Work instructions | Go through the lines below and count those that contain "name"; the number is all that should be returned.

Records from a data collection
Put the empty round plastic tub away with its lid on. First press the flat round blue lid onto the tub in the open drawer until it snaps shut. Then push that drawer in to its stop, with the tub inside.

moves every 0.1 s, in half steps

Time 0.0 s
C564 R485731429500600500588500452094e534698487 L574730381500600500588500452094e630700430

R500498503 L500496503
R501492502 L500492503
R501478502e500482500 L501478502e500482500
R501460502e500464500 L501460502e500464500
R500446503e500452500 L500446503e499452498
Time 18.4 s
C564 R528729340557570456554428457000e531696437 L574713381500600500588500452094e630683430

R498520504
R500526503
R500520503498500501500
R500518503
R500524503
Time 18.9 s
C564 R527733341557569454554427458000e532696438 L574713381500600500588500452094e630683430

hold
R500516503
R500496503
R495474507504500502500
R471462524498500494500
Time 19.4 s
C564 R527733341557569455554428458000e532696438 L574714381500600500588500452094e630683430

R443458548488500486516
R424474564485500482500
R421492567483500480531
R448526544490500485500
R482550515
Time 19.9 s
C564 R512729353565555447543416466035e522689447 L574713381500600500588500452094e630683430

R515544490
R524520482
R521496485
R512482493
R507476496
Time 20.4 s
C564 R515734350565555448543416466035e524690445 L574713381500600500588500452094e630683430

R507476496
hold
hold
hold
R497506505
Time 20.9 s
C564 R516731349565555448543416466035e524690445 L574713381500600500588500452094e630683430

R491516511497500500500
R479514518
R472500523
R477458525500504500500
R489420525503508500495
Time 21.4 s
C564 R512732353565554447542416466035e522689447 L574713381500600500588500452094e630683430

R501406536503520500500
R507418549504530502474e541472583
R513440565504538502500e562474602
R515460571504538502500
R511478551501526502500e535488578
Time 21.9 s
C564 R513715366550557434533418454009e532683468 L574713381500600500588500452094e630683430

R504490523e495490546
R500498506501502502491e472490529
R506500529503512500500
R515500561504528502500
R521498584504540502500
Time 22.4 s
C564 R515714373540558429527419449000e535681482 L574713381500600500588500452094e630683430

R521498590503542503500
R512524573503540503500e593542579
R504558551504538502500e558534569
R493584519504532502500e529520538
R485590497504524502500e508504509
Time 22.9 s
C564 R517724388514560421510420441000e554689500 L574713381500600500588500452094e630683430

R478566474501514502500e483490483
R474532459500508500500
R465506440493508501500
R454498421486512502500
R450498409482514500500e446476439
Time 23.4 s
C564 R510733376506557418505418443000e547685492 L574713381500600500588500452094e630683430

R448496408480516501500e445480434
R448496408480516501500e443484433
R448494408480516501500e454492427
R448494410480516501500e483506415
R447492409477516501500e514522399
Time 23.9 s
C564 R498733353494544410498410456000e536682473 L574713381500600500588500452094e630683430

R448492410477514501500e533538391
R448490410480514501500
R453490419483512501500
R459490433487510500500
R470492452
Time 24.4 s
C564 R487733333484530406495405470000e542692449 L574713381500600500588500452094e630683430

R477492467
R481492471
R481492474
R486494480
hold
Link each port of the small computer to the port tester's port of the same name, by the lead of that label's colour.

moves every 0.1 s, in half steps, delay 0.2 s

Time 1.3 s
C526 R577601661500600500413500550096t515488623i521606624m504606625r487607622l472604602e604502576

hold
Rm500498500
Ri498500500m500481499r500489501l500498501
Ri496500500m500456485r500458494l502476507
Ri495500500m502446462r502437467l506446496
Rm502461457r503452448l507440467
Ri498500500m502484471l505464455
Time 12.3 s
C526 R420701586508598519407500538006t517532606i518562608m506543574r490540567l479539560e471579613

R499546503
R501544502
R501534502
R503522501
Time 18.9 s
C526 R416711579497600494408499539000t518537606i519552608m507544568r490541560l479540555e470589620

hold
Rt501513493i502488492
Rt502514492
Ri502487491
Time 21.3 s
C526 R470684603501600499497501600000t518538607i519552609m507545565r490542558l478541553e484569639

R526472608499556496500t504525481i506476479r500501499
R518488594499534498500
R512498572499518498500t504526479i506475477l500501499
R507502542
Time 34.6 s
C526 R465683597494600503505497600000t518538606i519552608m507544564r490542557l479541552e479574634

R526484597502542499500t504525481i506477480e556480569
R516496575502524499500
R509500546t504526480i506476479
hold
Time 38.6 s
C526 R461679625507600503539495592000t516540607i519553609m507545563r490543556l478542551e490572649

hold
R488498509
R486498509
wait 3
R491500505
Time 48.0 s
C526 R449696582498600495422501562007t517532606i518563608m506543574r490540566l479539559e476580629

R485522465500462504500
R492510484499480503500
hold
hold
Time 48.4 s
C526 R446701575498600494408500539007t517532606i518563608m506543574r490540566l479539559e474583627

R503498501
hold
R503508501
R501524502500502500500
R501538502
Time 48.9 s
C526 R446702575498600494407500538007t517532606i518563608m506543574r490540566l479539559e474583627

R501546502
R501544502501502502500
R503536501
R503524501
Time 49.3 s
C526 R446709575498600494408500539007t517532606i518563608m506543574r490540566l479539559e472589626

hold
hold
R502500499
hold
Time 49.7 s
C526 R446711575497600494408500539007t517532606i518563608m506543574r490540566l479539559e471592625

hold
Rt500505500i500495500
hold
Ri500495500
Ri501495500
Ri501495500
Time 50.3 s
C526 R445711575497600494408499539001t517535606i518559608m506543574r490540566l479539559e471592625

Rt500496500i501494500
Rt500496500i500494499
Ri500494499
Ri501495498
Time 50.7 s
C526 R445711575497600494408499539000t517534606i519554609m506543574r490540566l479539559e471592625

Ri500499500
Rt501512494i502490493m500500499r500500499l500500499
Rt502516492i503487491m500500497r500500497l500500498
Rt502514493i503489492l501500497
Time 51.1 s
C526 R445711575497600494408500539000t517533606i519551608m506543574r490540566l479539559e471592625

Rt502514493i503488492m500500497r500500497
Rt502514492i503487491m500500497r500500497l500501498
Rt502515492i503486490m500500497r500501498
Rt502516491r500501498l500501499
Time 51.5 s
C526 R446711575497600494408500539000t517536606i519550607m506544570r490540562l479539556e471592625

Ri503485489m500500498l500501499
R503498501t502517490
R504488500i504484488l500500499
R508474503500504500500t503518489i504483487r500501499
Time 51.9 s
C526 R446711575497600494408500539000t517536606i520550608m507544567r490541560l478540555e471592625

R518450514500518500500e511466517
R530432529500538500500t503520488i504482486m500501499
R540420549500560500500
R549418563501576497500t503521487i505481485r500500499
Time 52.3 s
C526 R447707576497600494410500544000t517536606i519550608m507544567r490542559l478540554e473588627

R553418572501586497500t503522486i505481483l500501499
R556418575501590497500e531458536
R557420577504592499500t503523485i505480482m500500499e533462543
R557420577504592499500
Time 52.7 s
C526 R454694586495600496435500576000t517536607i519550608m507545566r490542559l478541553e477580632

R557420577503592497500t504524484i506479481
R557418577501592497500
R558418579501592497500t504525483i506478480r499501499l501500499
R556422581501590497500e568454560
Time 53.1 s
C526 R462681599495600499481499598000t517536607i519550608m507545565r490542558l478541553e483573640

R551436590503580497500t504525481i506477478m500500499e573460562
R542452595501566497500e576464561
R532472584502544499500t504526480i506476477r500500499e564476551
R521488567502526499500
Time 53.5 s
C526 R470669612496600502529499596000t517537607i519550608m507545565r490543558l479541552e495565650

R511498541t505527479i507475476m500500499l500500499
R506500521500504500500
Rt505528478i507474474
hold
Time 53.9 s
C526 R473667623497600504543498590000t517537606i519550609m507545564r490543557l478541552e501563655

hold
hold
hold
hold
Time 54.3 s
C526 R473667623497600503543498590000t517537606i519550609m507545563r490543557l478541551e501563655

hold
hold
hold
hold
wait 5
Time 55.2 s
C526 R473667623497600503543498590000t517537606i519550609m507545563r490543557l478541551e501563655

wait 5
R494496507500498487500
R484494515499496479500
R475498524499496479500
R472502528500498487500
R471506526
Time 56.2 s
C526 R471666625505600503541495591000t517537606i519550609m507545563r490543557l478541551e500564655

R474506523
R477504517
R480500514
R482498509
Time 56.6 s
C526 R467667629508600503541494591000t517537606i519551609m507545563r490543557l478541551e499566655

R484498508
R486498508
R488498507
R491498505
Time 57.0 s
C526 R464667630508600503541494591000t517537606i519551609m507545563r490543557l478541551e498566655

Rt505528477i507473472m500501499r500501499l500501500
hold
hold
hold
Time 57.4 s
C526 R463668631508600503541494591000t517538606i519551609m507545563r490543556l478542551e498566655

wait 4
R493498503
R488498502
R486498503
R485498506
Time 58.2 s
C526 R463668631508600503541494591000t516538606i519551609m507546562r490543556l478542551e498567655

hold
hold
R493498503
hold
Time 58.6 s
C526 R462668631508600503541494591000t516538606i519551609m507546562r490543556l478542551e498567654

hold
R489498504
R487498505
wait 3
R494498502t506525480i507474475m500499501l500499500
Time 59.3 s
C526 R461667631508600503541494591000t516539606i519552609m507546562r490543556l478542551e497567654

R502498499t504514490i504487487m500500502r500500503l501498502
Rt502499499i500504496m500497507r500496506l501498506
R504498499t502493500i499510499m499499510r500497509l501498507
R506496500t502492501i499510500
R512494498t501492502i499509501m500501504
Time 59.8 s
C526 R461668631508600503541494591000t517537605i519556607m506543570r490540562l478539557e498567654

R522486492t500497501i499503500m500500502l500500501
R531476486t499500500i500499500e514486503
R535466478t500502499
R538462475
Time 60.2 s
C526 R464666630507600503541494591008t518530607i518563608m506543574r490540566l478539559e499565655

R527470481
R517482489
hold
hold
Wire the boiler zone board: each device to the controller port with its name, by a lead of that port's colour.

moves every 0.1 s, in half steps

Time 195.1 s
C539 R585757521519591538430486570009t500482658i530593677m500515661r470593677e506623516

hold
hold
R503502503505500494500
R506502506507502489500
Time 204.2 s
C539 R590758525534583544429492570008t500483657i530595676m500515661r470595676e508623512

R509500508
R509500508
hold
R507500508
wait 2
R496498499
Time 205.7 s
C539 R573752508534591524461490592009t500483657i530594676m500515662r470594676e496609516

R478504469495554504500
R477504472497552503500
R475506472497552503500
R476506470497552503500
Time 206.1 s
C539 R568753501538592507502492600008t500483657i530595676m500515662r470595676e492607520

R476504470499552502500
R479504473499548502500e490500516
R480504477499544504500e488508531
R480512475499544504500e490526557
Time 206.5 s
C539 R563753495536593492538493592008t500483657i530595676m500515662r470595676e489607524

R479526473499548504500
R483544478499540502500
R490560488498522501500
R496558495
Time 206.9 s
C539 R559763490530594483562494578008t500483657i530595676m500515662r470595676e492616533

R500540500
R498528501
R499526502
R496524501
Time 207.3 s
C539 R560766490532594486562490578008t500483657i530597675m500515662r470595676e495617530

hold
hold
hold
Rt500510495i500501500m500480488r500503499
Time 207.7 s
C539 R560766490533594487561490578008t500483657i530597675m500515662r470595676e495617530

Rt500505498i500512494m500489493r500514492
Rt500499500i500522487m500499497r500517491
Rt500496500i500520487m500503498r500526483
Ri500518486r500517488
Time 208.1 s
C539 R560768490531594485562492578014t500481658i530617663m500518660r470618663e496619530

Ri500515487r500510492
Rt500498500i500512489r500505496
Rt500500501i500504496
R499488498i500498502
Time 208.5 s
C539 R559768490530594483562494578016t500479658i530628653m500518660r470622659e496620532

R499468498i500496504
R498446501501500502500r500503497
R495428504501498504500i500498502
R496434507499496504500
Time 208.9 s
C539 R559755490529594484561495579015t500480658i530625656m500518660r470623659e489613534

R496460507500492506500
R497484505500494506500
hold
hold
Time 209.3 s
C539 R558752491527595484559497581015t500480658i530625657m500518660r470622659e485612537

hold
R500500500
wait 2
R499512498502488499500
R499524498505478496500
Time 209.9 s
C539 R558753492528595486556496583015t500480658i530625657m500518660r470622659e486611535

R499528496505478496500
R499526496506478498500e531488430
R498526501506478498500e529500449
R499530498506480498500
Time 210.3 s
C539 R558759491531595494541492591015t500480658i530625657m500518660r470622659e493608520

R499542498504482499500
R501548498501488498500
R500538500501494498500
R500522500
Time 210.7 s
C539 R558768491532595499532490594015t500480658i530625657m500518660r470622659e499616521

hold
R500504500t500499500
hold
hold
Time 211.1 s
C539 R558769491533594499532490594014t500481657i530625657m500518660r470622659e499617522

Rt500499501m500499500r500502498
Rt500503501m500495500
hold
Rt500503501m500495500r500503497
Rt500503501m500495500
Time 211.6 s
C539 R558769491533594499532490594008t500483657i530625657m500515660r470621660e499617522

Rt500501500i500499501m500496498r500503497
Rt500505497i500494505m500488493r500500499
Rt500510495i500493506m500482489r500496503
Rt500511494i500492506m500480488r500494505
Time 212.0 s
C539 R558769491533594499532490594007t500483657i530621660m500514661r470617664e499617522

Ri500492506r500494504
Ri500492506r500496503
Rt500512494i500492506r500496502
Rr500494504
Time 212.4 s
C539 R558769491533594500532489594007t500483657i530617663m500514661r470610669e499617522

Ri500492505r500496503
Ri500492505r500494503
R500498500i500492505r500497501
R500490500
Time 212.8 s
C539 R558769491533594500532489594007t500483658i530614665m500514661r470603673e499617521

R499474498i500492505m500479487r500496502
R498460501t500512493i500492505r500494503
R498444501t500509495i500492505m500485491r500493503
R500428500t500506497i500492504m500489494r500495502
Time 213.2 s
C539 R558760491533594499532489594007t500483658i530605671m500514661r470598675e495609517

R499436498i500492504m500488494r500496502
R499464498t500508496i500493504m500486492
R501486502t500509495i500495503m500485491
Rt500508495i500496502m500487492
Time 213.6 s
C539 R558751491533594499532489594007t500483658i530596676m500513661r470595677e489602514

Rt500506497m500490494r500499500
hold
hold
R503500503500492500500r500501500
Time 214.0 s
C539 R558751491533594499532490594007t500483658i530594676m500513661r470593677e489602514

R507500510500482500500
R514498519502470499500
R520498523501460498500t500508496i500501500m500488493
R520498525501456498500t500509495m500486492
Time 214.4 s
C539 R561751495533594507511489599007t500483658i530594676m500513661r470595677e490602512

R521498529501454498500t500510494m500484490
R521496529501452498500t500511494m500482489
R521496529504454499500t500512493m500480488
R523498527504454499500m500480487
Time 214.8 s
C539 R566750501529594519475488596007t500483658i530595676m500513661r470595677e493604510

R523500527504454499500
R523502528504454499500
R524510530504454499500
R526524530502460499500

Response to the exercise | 2